Snowflakes and Cannonballs Stacks

By Jonathan Kujawa


Photo by W. Bentley [1]

In 1611 Johannes Kepler wrote a scientific essay entitled De Nive Sexangula; commonly translated as “On the Six-Cornered Snowflake”. It was the first investigation into the nature of snowflakes and what we'd now call crystallography. Since he was a gentleman and a scholar back when you could be such a thing without being ironic or a hipster, Kepler gave the essay as a New Year's gift. As Kepler wrote on the title page:

To the honorable Counselor at the Court of his Imperial Majesty, Lord Matthaus Wacker von Wackenfels, a Decorated Knight and Patron of Writers and Philosophers, my Lord and Benefactor.

As the title suggests, Kepler's main concern was the question of why snowflakes are almost always six-pointed. In his essay Kepler ponders the shape of honeycombs, flowers, Platonic solids, and the Fibonacci Sequence. The shape of a snowflake doesn't seem to be imposed from the outside (as a scientist, “God did it” doesn't quite cut it as an explanation). He speculates, then, that there must be an internal cause for the six points. Nowadays we'd call it an emergent property of the snowflake.

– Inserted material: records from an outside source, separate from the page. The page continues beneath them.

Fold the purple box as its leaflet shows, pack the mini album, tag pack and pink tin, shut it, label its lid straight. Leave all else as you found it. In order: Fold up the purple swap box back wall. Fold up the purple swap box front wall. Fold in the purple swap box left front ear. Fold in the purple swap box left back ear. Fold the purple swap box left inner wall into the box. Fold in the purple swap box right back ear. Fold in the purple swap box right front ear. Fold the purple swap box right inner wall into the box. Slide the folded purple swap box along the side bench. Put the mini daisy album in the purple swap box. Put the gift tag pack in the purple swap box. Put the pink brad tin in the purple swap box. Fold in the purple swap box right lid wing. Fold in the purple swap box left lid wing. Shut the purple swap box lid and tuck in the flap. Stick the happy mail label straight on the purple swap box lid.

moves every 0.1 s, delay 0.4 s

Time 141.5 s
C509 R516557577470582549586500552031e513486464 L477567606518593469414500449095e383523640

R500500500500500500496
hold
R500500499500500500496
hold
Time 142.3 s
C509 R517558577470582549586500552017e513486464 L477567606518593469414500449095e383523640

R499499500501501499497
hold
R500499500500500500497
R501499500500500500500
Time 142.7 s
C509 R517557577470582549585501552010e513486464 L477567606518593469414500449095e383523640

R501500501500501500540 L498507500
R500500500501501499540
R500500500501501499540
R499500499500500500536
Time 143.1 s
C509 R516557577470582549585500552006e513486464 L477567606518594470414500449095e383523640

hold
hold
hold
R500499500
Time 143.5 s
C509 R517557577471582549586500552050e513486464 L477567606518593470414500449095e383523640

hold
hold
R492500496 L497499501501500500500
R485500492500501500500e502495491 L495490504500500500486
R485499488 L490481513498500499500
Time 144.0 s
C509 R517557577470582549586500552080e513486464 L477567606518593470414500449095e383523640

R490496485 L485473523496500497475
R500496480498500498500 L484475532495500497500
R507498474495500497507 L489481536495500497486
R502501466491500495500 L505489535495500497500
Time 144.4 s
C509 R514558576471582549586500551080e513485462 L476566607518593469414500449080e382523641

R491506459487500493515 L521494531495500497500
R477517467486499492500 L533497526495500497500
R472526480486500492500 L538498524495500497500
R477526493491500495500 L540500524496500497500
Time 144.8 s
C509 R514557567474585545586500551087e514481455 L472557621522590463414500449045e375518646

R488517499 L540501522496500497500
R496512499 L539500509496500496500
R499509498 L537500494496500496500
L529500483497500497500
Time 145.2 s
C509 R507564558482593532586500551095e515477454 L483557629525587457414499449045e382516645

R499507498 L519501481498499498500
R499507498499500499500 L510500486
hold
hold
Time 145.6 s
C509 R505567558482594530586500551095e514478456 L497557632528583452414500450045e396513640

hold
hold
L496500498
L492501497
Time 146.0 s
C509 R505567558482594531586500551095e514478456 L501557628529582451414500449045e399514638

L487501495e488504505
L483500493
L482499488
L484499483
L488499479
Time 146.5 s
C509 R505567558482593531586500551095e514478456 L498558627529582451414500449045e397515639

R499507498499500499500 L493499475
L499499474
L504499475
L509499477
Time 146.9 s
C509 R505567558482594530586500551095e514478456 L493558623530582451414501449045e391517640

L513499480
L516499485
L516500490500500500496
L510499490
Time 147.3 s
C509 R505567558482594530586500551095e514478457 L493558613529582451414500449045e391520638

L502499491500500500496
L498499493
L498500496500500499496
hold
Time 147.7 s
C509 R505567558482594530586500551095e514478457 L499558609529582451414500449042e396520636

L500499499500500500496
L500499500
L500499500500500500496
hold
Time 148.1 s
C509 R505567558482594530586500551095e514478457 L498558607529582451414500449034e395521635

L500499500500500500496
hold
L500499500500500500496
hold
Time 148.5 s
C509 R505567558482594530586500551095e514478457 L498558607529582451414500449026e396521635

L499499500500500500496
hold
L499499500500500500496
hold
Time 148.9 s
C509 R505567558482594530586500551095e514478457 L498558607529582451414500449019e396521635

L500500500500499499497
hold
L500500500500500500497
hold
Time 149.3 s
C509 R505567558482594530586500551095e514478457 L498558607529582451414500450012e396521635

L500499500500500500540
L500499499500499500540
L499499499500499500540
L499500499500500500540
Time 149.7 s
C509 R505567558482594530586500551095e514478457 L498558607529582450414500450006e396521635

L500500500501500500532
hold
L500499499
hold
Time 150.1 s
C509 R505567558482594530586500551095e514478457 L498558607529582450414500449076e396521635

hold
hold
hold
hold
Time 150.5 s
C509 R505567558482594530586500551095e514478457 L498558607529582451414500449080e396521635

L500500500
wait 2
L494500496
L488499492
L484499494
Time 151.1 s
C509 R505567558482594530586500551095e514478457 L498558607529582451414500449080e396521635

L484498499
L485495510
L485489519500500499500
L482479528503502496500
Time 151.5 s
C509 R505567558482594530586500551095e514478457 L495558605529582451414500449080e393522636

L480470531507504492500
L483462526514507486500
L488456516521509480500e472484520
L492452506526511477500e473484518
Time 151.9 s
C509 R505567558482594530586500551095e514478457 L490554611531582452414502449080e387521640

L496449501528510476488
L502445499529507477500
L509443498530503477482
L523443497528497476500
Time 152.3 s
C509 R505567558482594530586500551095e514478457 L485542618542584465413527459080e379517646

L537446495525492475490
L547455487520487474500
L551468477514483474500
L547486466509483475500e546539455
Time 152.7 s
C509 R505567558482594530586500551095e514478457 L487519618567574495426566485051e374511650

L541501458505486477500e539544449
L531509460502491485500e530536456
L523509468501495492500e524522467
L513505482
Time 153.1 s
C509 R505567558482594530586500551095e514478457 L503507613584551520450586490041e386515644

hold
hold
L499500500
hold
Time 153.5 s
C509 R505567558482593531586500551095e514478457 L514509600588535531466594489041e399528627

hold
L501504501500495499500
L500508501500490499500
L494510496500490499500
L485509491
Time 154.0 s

Kepler next imagines that when moisture freezes it forms little “beads of vapor”. If so, it must be how these beads are arranged which gives rise to the shape of a snowflake. Thus Kepler is led to consider how one may pack together beads. In particular, he considers the question of how they could be packed together as tightly as possible. That is, how can we pack spheres together in such a way as to minimize the volume of the space between them?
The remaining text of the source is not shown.